SOLO-3 was conducted by AstraZeneca and Merck & Company. The SOLO-3 Phase III clinical trial evaluated Lynparza in 266 patients with relapsed ovarian cancer after two or more lines of treatment. This was part of a post-approval commitment to the U.S. Food and Drug Administration (FDA). The data showed that ovarian cancer patients receiving Lynparza as a third or later shot after chemotherapy showed a statistically significant and clinical meaningful improvement in objective response rate (ORR), which was the primary endpoint. It also met the key secondary endpoint of progression-free survival (PFS) compared to chemotherapy.
“Following on the U.S. approval of Lynparza as first-line maintenance therapy for certain patients with BRCAm advanced ovarian cancer, the results of SOLO-3 further reinforce the efficacy of Lynparza in relapsed patients with gBRCAm advanced ovarian cancer following multiple lines of chemotherapy,” stated Roy Baynes, senior vice president and head of Global Clinical Development, chief medical officer, MSD Research Laboratories.

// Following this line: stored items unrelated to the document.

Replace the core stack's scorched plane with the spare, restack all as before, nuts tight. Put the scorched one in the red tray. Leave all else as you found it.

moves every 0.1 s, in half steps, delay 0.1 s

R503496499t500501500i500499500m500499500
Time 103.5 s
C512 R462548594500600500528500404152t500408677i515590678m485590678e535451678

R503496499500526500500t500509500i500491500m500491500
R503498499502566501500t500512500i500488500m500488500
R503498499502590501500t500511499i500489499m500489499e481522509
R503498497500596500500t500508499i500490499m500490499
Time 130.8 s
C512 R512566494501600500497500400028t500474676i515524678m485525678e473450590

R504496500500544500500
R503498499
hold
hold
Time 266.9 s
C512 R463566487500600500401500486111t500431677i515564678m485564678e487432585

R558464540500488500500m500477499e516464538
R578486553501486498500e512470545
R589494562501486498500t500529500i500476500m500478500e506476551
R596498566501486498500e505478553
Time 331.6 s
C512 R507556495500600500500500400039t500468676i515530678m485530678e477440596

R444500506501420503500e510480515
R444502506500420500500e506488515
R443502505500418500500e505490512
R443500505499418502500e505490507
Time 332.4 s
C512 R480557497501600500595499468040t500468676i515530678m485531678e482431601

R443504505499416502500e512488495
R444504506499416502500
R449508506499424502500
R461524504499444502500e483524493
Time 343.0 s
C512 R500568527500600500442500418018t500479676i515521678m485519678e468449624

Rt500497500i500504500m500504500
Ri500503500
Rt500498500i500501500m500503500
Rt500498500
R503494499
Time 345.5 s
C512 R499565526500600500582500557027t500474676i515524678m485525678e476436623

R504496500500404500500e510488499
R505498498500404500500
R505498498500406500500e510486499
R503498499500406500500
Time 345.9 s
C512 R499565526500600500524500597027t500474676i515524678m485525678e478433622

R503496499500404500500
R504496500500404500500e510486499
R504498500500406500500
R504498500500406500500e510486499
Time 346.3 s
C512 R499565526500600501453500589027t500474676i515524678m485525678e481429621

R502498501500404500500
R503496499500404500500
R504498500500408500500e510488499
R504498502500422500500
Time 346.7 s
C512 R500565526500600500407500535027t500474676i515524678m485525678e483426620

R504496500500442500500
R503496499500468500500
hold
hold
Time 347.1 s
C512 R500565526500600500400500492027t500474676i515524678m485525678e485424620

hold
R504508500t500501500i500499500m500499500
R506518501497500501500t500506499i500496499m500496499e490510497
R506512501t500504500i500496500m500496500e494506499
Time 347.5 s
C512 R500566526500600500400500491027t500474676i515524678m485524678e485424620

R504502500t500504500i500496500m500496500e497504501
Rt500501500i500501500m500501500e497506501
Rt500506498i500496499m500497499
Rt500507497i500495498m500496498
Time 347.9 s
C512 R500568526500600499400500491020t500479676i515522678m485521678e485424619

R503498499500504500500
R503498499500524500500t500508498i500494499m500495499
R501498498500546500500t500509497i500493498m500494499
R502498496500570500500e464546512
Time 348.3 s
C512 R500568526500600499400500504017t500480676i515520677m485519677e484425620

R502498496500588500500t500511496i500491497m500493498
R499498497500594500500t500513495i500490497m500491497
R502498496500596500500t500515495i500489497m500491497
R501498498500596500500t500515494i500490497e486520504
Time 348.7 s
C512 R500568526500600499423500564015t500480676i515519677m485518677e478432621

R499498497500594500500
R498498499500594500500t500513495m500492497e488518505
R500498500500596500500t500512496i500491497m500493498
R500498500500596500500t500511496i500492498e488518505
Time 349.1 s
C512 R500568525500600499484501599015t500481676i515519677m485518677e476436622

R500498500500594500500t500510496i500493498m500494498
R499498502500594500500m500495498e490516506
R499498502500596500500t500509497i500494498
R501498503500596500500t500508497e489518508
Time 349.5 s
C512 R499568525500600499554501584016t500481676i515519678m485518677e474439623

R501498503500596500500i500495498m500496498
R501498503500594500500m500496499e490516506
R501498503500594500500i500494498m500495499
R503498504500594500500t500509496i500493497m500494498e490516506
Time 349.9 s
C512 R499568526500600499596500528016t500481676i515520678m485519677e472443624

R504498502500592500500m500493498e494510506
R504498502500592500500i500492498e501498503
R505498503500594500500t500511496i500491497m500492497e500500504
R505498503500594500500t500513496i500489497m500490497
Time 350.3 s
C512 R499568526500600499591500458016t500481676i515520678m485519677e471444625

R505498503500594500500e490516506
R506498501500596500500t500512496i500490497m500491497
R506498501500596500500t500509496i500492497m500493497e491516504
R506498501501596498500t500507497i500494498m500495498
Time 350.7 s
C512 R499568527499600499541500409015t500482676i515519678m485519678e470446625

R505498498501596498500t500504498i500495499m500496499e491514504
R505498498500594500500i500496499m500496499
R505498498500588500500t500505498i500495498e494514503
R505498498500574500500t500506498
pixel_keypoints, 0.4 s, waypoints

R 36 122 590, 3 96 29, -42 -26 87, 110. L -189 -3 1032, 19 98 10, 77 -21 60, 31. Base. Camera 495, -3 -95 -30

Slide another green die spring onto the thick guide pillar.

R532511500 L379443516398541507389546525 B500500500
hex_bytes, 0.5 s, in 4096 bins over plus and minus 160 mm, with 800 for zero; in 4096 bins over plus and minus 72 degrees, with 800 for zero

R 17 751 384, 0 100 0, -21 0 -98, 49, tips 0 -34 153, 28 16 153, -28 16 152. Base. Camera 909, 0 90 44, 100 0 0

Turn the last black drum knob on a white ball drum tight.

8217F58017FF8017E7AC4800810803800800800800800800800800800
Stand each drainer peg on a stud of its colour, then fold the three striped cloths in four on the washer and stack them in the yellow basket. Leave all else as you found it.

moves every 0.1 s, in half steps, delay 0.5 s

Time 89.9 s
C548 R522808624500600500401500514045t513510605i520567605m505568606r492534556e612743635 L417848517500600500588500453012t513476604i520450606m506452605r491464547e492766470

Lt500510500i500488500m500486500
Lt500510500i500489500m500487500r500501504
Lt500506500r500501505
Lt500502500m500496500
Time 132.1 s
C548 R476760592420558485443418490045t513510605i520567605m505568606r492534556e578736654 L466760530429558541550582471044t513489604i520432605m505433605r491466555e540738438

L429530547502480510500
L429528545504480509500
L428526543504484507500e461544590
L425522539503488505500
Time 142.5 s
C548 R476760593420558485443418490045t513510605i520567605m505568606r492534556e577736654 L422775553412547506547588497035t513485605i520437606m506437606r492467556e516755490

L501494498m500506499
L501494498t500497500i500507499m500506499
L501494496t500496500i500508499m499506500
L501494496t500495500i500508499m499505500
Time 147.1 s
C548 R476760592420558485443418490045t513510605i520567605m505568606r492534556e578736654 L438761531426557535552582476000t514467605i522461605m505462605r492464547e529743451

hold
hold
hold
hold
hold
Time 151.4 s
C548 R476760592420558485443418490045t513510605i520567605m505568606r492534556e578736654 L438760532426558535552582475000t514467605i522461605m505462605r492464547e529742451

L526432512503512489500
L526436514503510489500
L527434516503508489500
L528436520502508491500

The FDA also gave Merck and AstraZeneca the thumbs-up for Lynparza for use as a maintenance regimen for adults with deleterious or suspected deleterious germline or somatic BRCA-mutated (gBRCAm or sBRCAm) advanced epithelial ovarian, fallopian tube or primary peritoneal cancer who are in complete or partial response to first-line platinum-based chemotherapy. That complex diagnosis is made in part with an FDA-approved companion diagnostic test.
It is the first regulatory approval for a PARP inhibitor in the first-line setting for BRCAm advanced ovarian cancer. The data used for the submission came from the Phase III SOLO-1 trial. Lynparza reduced the risk of disease progression or death by 70 percent in BRCAm advanced ovarian cancer in patients who were in complete or partial response to platinum-based chemotherapy compared to placebo.